Sights Set on Data-Driven ESG Programs
Thagirisa: ESG has very clear intellectual and emotional connections to diversity and to the idea of inclusion from a number of different perspectives. ESG is environmental, social and governance. And from a financial corporate perspective, it’s an assessment of a company’s ability to assess long-term sustainability while generating stakeholder value. When customers come to us, they’re looking to understand what ESG factors have relevance in their growth strategies and their future footprint within their industry, or in the broader market. The ESG factors they have brought application for our customers and, overall, our customers come to us to better understand their own ESG footprint and understand the risks and opportunities associated with these ESG factors. Ultimately, if you can’t measure it, you can’t fix it. ESG data is critical to help companies mitigate their own risks and capitalize on these opportunities. There’s been strong conversation around climate in particular and the role that the private sector plays in terms of addressing climate change and other climate risk factors.
COVID’s Continuing Effects
Koepke: Centered around the financial downturn, companies are now trying to deal with the pandemic.

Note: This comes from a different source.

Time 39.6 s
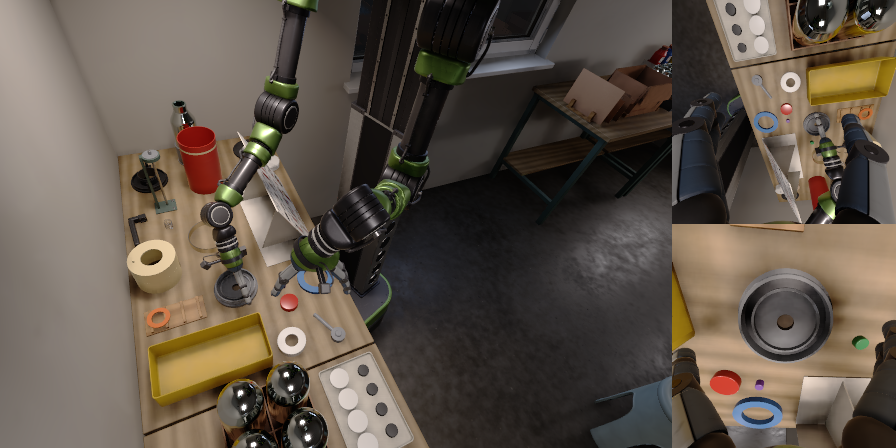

I have had conversations with colleagues who fill positions in legal departments, from general counsel to staff counsel, and all various levels. The common theme I’m hearing is they have been pushed to create savings and find ways of reducing costs.

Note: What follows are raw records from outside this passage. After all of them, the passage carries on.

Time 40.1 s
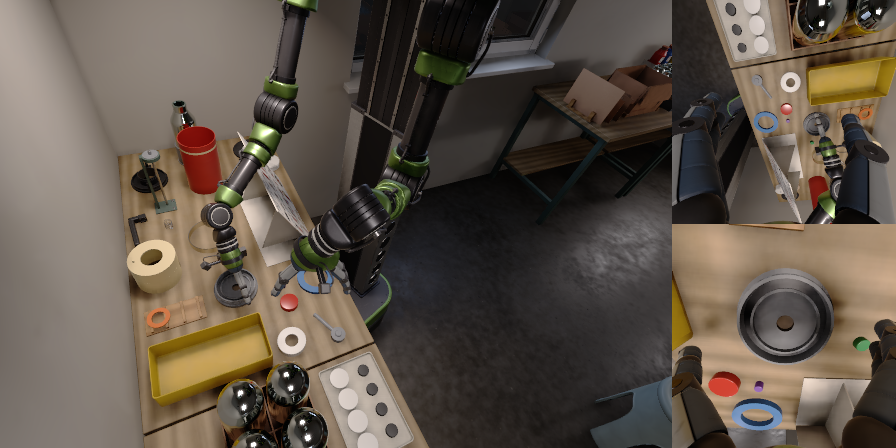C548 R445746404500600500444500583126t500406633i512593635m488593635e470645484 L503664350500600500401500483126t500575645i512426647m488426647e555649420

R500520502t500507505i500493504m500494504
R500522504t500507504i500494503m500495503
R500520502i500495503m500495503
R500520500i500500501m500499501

We’re seeing many legal department consolidations take opportunities to create savings for themselves through new technologies or designing new processes. While undergoing a convergence project, firms look at ways to control and have those discussions with their law firms.
They find new ways to elevate their game, considering the opportunities that are probably being presented to them in ways that perhaps they may not have been able to seize on in the past.
Heller: Over-layered on everything I do, I was on the small team responsible for our legal and NFL COVID compliance. It was a monster, and it took enormous team effort. I am the only in-house lawyer, there is normally a lot of work to do, but COVID doubled or tripled the volume of work.
Thagirisa: COVID brought the idea of a pandemic to the forefront. 2020 also challenged all of us, especially in the United States, to confront social justice issues and racial inequity in a manner that I don’t think as a society and as a modern society, we’ve fully engaged. S&P Global recognized that we had an obligation to our employees as leaders and to our stakeholders beyond just the employees to really try and quickly adjust and flex and solve for the challenges that we were being confronted with as a result of these different social, environmental changes going on in the world.